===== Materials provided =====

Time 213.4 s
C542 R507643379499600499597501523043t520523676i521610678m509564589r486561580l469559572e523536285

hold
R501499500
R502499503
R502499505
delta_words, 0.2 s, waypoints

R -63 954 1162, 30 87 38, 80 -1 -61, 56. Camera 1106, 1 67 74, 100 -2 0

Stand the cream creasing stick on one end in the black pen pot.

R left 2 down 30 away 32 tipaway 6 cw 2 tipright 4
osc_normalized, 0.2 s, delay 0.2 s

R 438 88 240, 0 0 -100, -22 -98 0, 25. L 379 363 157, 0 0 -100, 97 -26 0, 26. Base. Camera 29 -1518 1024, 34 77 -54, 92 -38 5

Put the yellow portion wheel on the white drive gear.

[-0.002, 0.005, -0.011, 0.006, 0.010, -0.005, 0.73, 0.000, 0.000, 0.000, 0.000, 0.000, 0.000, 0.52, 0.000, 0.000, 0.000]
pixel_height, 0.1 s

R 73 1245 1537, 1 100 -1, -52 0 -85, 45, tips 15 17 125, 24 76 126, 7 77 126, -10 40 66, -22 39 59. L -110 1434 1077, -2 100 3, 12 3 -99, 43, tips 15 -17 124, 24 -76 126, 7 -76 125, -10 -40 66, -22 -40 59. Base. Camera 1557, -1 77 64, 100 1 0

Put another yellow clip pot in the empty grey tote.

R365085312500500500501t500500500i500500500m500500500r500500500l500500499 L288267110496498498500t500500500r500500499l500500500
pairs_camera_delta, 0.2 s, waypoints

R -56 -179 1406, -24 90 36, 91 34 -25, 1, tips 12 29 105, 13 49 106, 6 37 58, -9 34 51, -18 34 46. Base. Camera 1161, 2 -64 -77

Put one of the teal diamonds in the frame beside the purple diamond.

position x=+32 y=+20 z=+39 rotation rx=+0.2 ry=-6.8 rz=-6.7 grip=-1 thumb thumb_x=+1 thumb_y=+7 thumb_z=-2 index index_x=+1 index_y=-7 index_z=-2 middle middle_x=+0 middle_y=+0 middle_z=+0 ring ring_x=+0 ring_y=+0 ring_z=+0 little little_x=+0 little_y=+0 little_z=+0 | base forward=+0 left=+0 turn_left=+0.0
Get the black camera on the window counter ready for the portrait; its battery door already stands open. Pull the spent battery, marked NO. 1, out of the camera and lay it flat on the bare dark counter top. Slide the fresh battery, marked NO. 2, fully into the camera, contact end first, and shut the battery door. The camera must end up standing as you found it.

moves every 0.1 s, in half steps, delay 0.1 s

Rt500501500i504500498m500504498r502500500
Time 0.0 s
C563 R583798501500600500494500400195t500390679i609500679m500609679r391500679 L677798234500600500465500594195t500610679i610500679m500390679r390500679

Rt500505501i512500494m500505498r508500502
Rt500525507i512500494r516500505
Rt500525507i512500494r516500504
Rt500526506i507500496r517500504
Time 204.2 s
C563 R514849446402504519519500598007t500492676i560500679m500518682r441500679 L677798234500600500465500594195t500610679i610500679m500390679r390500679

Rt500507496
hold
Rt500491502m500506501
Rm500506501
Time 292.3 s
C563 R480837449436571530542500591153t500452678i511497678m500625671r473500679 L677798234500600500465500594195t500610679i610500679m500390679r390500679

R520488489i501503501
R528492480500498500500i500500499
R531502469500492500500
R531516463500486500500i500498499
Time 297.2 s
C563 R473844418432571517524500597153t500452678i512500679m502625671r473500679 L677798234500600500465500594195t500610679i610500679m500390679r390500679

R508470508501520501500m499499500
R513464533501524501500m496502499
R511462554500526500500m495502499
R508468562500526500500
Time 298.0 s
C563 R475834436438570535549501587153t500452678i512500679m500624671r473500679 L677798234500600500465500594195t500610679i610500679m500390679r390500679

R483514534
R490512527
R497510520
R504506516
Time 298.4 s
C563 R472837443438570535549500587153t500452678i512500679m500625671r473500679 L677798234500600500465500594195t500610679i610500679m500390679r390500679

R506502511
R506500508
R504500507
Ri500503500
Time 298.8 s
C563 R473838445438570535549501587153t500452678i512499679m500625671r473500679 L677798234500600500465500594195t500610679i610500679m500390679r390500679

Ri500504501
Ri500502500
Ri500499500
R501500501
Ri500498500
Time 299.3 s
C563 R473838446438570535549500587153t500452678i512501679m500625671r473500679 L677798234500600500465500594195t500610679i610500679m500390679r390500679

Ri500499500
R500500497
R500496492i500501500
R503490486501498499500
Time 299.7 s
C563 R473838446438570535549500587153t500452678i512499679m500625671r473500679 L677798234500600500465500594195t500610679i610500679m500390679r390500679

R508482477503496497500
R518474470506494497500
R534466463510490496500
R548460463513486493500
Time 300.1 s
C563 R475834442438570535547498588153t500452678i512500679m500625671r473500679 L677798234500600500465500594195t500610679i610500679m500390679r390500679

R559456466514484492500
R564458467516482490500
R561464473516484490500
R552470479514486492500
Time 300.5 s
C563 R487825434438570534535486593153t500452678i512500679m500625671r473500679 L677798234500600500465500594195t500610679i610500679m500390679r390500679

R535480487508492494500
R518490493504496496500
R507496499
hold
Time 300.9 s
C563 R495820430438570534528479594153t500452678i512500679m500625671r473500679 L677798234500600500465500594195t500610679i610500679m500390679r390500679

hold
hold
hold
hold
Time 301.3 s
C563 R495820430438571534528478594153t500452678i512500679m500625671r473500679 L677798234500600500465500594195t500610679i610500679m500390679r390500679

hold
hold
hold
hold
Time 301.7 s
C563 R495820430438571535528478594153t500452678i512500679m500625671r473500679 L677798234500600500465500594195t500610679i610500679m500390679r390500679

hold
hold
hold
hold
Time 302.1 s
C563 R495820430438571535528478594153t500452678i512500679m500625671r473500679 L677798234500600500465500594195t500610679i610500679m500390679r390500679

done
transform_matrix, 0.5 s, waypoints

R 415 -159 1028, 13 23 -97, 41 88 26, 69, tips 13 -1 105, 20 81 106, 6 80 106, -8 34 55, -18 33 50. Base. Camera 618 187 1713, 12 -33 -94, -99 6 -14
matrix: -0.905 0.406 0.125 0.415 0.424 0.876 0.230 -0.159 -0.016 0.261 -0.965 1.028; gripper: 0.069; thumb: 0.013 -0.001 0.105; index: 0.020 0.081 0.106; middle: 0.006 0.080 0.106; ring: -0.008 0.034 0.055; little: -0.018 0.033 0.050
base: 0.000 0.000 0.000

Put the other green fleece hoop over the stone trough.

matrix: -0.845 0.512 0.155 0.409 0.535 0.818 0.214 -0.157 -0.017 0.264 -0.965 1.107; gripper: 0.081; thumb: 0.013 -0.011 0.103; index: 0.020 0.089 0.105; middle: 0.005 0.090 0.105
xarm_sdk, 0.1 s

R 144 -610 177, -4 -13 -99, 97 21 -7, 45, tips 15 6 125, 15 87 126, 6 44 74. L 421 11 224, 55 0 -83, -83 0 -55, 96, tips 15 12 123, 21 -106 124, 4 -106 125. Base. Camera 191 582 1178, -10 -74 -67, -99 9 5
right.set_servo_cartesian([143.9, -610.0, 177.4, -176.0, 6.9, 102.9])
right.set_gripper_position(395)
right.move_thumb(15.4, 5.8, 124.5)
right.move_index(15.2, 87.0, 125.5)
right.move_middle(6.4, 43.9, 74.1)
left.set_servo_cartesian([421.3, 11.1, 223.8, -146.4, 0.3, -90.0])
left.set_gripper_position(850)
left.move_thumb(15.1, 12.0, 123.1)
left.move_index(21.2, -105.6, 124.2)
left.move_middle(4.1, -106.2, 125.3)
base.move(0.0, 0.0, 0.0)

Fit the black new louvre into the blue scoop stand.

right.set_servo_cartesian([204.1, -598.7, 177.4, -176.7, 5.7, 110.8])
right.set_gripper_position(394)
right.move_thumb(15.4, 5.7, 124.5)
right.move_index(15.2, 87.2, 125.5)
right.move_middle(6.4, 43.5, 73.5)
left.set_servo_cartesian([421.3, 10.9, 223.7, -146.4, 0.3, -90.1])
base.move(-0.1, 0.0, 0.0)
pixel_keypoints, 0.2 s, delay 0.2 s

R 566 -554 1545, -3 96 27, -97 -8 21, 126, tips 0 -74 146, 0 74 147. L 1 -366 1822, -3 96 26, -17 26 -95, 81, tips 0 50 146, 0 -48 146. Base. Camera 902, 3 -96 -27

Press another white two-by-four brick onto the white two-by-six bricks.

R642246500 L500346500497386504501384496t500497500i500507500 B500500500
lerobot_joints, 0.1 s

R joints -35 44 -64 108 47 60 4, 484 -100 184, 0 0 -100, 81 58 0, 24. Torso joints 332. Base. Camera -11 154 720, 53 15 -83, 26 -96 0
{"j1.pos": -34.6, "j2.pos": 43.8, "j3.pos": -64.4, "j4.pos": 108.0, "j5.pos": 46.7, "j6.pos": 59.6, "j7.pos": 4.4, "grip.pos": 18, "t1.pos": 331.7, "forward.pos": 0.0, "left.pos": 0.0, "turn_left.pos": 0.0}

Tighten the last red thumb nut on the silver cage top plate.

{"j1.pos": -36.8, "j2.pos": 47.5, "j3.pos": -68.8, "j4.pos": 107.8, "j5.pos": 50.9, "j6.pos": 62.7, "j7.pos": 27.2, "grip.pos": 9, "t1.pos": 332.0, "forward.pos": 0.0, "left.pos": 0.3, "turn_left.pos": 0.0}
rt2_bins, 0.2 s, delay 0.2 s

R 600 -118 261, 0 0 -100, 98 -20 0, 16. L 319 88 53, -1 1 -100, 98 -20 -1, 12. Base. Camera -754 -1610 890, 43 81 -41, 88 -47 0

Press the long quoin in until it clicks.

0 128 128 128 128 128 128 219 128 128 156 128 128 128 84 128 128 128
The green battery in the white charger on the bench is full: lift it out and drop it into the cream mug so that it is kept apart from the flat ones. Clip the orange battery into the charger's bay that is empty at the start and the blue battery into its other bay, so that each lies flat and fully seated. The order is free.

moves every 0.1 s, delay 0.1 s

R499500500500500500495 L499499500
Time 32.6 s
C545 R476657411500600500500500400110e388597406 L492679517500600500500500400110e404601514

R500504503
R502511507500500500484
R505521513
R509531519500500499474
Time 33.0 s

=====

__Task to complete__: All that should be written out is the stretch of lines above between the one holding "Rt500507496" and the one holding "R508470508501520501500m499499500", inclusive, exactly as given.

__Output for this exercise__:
Rt500507496
hold
Rt500491502m500506501
Rm500506501
Time 292.3 s
C563 R480837449436571530542500591153t500452678i511497678m500625671r473500679 L677798234500600500465500594195t500610679i610500679m500390679r390500679

R520488489i501503501
R528492480500498500500i500500499
R531502469500492500500
R531516463500486500500i500498499
Time 297.2 s
C563 R473844418432571517524500597153t500452678i512500679m502625671r473500679 L677798234500600500465500594195t500610679i610500679m500390679r390500679

R508470508501520501500m499499500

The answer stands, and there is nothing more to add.